16. The sun is shining when line 7 eventually pulls out of the tunnel into the open air. Big industrial buildings are marked with the word MOKBA, as if one were likely to forget that this is still Moscow. I feel more at home amongst the Asian, Islamic and oriental faces of the working class people on this train, and on the street at Vykhino. Somehow I feel that the poor people of Russia are the most honest and sympathetic, and suddenly above my head Tolstoy and Trotsky are hovering, temporarily replacing Gogol and Dostoyevsky.
17. In the secondhand shop I go crazy, because you pay by weight. I buy mostly women’s clothes:
a) A beige smock which I think of as “Russian”, but it’s probably from H&M. When I get this home I can’t pull it on without ripping the seams.
b) A pair of silver trousers which could only really be worn on stage.
c) A caramel top with a built-in scarf (I wear it onstage the following night and am able to do some Mick Jagger moves with the scarf. Later I throw it away.)
d) A grey sweater with a decollete front which shows a cheeky triangle of my chest hair (rather than the woman’s cleavage it’s supposed to frame).
e) A purple V-necked sweater.
f) A cream-coloured woollen scarf which, for me, connotes moral goodness.

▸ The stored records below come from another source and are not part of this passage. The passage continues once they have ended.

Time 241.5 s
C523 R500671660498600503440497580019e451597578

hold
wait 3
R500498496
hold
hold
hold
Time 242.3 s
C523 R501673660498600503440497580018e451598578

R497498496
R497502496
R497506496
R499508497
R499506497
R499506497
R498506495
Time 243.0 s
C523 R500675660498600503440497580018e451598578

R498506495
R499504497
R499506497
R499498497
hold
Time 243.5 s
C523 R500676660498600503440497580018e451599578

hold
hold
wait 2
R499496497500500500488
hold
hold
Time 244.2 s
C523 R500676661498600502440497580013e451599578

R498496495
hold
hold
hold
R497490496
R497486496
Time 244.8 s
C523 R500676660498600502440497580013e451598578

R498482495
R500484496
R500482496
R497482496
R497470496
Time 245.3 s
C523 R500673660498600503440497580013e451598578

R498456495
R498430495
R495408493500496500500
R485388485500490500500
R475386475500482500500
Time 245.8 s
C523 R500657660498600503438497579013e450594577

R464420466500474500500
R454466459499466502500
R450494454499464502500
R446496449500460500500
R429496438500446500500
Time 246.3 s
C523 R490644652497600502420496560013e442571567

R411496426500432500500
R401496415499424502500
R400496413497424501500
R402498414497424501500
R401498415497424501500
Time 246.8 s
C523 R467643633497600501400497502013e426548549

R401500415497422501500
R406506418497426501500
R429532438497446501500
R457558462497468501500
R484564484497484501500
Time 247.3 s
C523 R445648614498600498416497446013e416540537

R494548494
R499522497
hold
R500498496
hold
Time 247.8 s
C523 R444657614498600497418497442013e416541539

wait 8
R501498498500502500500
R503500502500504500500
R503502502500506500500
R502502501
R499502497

18. The Moscow metro map looks like a diagram of Sputnik. Sputnik is mostly important to me because of the so-called Sputnik Shock, the moment when Americans decided they had to invest a lot more money in education and creativity if they weren’t to fall behind in the Space Race and be humiliated. Thus it was that the explosion of American creativity in the 1960s – moonwalking, the internet, LSD, the freewheelin’ Bob Dylan and all the rest of it – was actually set in motion by Russia.
19. Overall, I am more a “Russian” person than an “American” person.
20. I have nothing to say about Pussy Riot or the resurgence of Russian nationalist groups.
21. Snow fell during the night on the day before my departure from Moscow. The following day I stood – in my totally inadequate sandals – in a big slushy pile of snow, wetting my foot as I climbed into a taxi. It was probably the worst thing that happened to me in Moscow, and it wasn’t bad at all.
22. To be honest, I spent a large proportion of my Moscow hours in the restaurant at Artplay, using the internet and listening to the same tape play over and over. As a result I came to recognise and appreciate Nouvelle Vague’s cover of the Cramps song Human Fly, and Adam Green’s Cigarette Burns Forever. I also ate a lot of not-particularly-Russian schawarma.

23. I was paid for my concert in cash, first in roubles and then in euros. To get the euros, promoter Ygor took the roubles to a street currency trader. I was given 500 euro notes, which I’d never seen before. Later, when I paid these into a bank in Britain, three separate employees had to hold them up to the light and compare them with examples in a book, to ensure that they were genuine. They passed every test. When the bank employees asked where the euros were from, I lied and said Spain. I felt that if I’d said Russia, three more employees might have to be summoned.
24. I flew directly to Barcelona from Sheremetyevo Airport. And I must say, Barcelona felt very, very nice after Moscow. The sun shone, it was warm, there were beautiful orange and pink flowers everywhere, the buildings had charming art nouveau detailing, there were benches and fountains and narrow cobbled streets and a delightfully serious and intellectual show at the contemporary art museum. Gentle zephyrs blew in from the Balearic Sea, scooters beeped, people seemed calm and happy despite newspaper talk of economic crisis. I thought: “I wonder if you people know how lucky you are?”

25. The author Tao Lin once wrote a piece about Seattle for a Seattle paper despite – or rather because of – the fact that he’d never been there. That’s basically what I’ve been doing in this article, and what I would have been doing in the Walser piece too. But for some reason the art magazine never commissioned it.